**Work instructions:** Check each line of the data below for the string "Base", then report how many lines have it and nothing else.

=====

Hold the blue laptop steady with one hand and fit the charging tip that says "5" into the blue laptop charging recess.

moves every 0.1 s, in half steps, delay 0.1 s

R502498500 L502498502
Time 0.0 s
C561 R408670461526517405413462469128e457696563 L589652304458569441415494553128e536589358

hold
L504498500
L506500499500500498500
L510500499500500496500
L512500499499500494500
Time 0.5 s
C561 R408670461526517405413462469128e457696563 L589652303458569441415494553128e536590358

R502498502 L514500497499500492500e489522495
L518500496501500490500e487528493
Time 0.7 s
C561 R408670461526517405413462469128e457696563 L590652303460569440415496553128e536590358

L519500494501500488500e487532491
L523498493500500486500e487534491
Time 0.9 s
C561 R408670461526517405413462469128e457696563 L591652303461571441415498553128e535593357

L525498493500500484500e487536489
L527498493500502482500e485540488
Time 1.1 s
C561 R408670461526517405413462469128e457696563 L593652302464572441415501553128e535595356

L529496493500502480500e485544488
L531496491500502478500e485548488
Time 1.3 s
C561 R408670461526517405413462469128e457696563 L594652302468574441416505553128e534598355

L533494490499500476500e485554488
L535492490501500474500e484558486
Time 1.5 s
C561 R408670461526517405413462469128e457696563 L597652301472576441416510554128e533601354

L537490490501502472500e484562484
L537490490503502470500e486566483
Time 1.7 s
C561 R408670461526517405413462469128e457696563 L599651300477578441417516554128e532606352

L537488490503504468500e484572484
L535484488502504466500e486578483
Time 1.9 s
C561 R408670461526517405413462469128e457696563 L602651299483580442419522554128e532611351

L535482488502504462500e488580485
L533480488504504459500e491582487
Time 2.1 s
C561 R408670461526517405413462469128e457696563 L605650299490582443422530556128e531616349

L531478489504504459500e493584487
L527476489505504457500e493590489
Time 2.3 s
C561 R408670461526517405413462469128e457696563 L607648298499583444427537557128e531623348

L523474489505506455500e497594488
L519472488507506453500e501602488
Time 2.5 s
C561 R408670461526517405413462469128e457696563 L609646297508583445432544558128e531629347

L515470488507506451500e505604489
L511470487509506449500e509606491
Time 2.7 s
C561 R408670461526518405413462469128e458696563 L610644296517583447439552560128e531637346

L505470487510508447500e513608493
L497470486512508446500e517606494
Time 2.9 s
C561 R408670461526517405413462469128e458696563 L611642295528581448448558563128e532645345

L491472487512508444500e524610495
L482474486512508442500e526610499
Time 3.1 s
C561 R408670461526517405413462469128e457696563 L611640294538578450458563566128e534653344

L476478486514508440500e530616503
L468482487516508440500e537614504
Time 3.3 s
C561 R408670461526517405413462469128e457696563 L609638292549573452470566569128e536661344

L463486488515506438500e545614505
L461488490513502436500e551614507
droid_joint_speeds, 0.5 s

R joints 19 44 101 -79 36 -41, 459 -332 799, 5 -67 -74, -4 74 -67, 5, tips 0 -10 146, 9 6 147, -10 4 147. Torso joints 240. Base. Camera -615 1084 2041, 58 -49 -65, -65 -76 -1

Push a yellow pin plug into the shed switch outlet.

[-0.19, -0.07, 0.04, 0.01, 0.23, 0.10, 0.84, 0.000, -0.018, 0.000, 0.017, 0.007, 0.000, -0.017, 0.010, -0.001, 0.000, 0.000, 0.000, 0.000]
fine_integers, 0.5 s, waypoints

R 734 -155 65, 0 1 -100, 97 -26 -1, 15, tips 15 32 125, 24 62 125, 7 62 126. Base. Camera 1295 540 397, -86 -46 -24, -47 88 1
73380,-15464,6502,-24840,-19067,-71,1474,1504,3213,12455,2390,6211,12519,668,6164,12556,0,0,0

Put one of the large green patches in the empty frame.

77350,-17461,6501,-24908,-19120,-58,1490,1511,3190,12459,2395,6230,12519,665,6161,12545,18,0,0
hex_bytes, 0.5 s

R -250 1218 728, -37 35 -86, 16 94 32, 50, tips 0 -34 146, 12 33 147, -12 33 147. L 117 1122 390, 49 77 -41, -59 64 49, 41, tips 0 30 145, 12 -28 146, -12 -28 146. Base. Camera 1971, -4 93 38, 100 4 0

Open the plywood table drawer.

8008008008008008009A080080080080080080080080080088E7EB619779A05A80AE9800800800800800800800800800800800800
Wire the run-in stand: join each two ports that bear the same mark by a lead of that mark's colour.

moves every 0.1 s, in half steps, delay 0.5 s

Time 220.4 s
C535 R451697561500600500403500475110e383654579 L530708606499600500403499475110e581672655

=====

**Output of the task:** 3